Question

If k, l, m, n are four consecutive integers, then ${{i}^{k}}+{{i}^{l}}+{{i}^{m}}+{{i}^{n}}$ is equal to
1. 1
2. 0
3. 2
4. 4

Answer 1

Hint: In this question, first we will represent k, l, m, n as consecutive numbers in terms of k. Then, we will use the properties of complex numbers to solve the problem. We will use the following properties to solve this problem.

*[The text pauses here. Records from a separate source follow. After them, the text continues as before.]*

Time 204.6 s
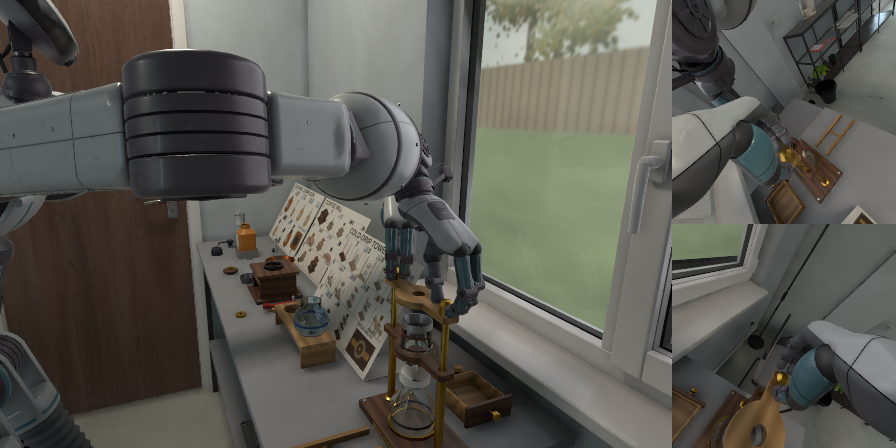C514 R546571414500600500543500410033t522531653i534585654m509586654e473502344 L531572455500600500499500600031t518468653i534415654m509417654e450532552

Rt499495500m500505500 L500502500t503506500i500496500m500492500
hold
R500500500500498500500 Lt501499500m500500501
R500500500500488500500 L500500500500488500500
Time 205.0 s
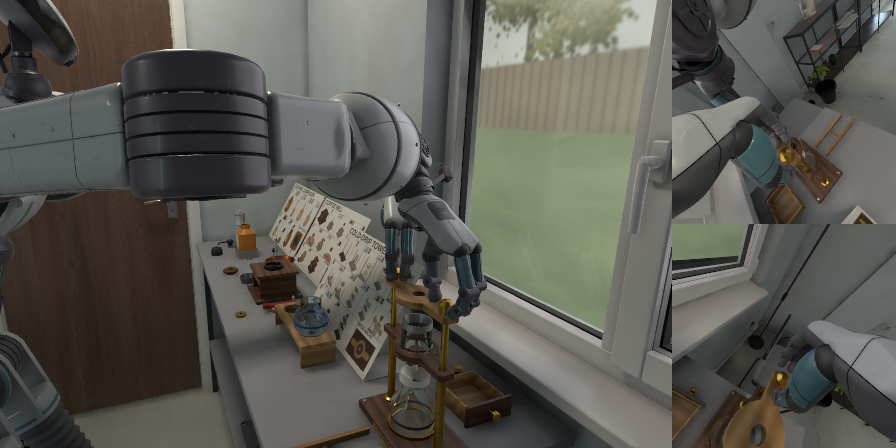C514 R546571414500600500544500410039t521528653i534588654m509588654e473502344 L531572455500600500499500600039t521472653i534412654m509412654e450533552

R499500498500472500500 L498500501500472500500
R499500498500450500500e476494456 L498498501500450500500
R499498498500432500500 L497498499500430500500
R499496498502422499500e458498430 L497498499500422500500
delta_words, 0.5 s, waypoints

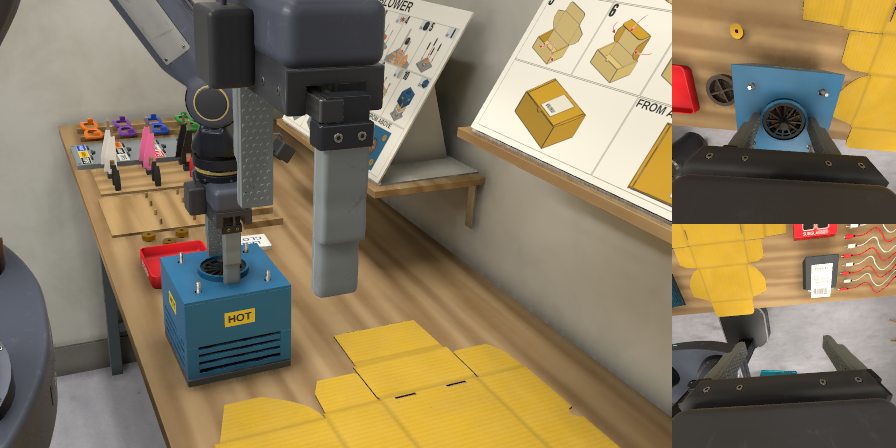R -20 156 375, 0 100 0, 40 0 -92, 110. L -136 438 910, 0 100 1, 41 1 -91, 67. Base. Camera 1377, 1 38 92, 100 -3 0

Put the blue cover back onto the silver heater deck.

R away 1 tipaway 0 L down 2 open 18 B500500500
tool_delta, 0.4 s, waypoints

Complete Step-by-Step solution:
$\begin{align}
  & \Rightarrow i=\sqrt{-1} \\
 & \Rightarrow {{i}^{2}}=-1 \\
 & \Rightarrow {{i}^{3}}=({{i}^{2}}\times i)=(-1\times i) \\
 & \Rightarrow {{i}^{3}}=-i \\
\end{align}$
We know that, since k, l, m, n are four consecutive integers it can be represented as,
$\Rightarrow l=k+1.......(i)$
$\Rightarrow m=k+2........(ii)$
$\Rightarrow n=k+3.......(iii)$
We have to find the value of ${{i}^{k}}+{{i}^{l}}+{{i}^{m}}+{{i}^{n}}$.
Substituting the values of k, l, m and n obtained from equations (i), (ii) and (iii) in the above expression we get,
$\Rightarrow {{i}^{k}}+{{i}^{l}}+{{i}^{m}}+{{i}^{n}}={{i}^{k}}+{{i}^{k+1}}+{{i}^{k+2}}+{{i}^{k+3}}...........(iv)$
Equation (iv) can be further simplified by taking ${{i}^{k}}$ as common. Then equation (iv) changes to,
$\Rightarrow {{i}^{k}}+{{i}^{l}}+{{i}^{m}}+{{i}^{n}}={{i}^{k}}(1+{{i}^{1}}+{{i}^{2}}+{{i}^{3}})...........(v)$
From the properties of complex numbers, we know that,
$\begin{align}
  & \Rightarrow i=\sqrt{-1} \\
 & \Rightarrow {{i}^{2}}=-1 \\
 & \Rightarrow {{i}^{3}}=({{i}^{2}}\times i)=(-1\times i) \\
 & \Rightarrow {{i}^{3}}=-i \\
\end{align}$
Therefore, comparing with these properties $i$,${{i}^{2}}$ and ${{i}^{3}}$ are substituted in equation (v).
Then equation (v) becomes,
$\Rightarrow {{i}^{k}}+{{i}^{l}}+{{i}^{m}}+{{i}^{n}}={{i}^{k}}(1+i-1-i)...........(vi)$
On simplifying equation (vi) we get,
$\begin{align}
  & \Rightarrow {{i}^{k}}+{{i}^{l}}+{{i}^{m}}+{{i}^{n}}={{i}^{k}}(0) \\
 & \therefore {{i}^{k}}+{{i}^{l}}+{{i}^{m}}+{{i}^{n}}=0........(vii) \\
\end{align}$
Thus, the correct answer is option 2.

Note: The first step involved in solving this question is writing k, l, m and n as consecutive integers in terms of k. The student should know how to represent consecutive integers. Here, l, m and n are represented as l = k + 1, m = k + 2 and n = k + 3. If this step becomes correct, the solution can be easily found out using the properties of complex numbers as mentioned in the solution.